You are using Linux, which I know little about, but if you have a GUI that support FAHControl here is the directions.

Start fahcontrol

On the screen to the left is a Configure button, click it

Now you get a screen with a Slots tab, click it

On this white field should be a cpu item, click it and then click edit

By default F@H set the number of CPUs to -1 meaning let the software decide.
You can enter any number from 1 to the number of threads your CPU supports.

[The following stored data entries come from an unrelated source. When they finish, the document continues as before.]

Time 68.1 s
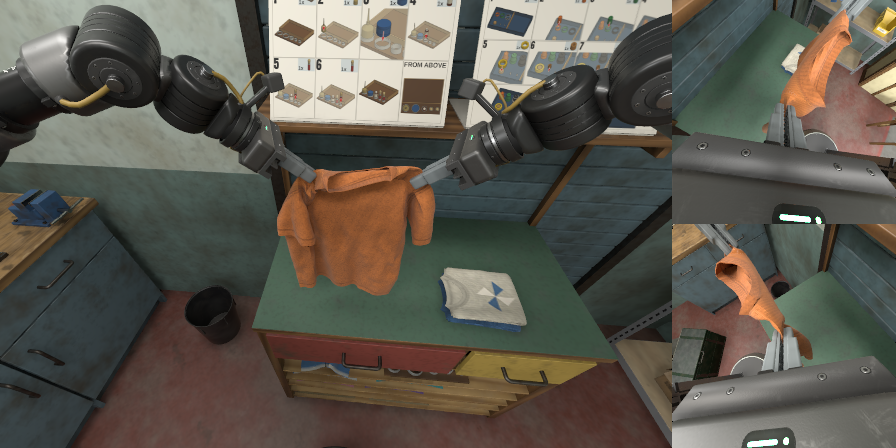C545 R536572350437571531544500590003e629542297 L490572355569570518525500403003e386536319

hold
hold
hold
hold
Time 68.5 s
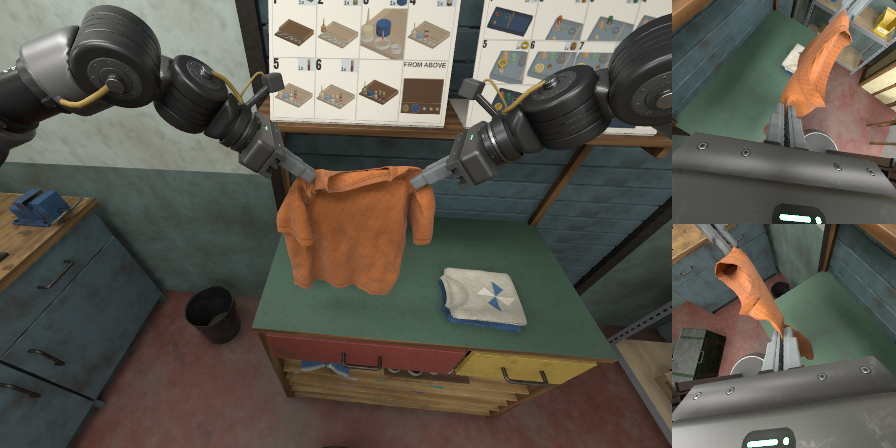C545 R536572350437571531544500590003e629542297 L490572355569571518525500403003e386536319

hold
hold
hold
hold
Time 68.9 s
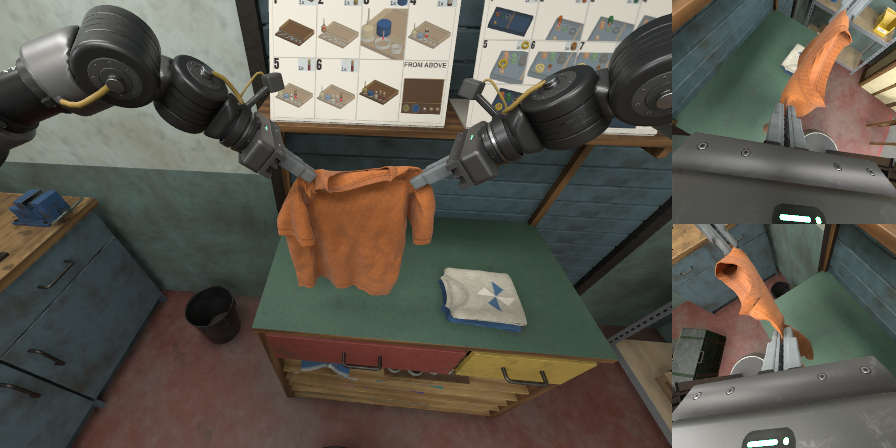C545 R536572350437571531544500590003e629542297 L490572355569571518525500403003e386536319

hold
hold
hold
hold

If you have GPUs, F@H reserves one CPU per GPU to feed it data across the PCIE bus.

1, 2, 3, 4, 6, 8, and 9 are good numbers of CPUs to choose.
5 and 10 may work most of the time. Other numbers will bite you
Type the number you want, and click save.

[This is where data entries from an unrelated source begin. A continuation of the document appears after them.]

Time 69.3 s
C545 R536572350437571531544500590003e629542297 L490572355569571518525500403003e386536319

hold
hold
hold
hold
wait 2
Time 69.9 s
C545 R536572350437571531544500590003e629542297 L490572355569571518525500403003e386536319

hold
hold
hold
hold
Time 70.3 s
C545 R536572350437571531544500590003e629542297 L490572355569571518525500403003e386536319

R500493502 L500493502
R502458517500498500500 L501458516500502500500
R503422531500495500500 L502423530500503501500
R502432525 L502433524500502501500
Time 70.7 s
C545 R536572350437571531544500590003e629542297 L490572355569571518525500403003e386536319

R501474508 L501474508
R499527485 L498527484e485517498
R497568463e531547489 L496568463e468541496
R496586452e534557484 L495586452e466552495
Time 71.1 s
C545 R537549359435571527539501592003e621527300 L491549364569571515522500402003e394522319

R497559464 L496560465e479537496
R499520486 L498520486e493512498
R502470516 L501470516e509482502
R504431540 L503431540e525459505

Re: ERROR:There is no domain decomposition for 10 ranks that

Posted: Wed Jul 08, 2020 2:39 pm
by HannuN
...
14:38:43:WU00:FS00:0xa7:Caught signal SIGSEGV(11) on PID 25533
14:38:43:WU00:FS00:0xa7:Caught signal SIGSEGV(11) on PID 25533
14:38:43:WU00:FS00:0xa7:Caught signal SIGSEGV(11) on PID 25533
14:38:43:WU00:FS00:0xa7:Caught signal SIGSEGV(11) on PID 25533
14:38:43:WU00:FS00:0xa7:Caught signal SIGSEGV(11) on PID 25533
14:38:43:WU00:FS00:0xa7:Caught signal SIGSEGV(11) on PID 25533
14:38:43:WU00:FS00:0xa7:Caught signal SIGSEGV(11) on PID 25533
14:38:43:WU00:FS00:0xa7:Caught signal SIGSEGV(11) on PID 25533
14:38:43:WU00:FS00:0xa7:Caught signal SIGSEGV(11) on PID 25533
14:38:43:WU00:FS00:0xa7:Caught signal SIGSEGV(11) on PID 25533
14:38:43:WU00:FS00:0xa7:Caught signal SIGSEGV(11) on PID 25533
14:38:43:WU00:FS00:FahCore returned: INTERRUPTED (102 = 0x66)

Re: ERROR:There is no domain decomposition for 10 ranks that

Posted: Wed Jul 08, 2020 9:33 pm
by _r2w_ben
HannuN, thanks for the reports! Could you include the project number for the most recent occurrence?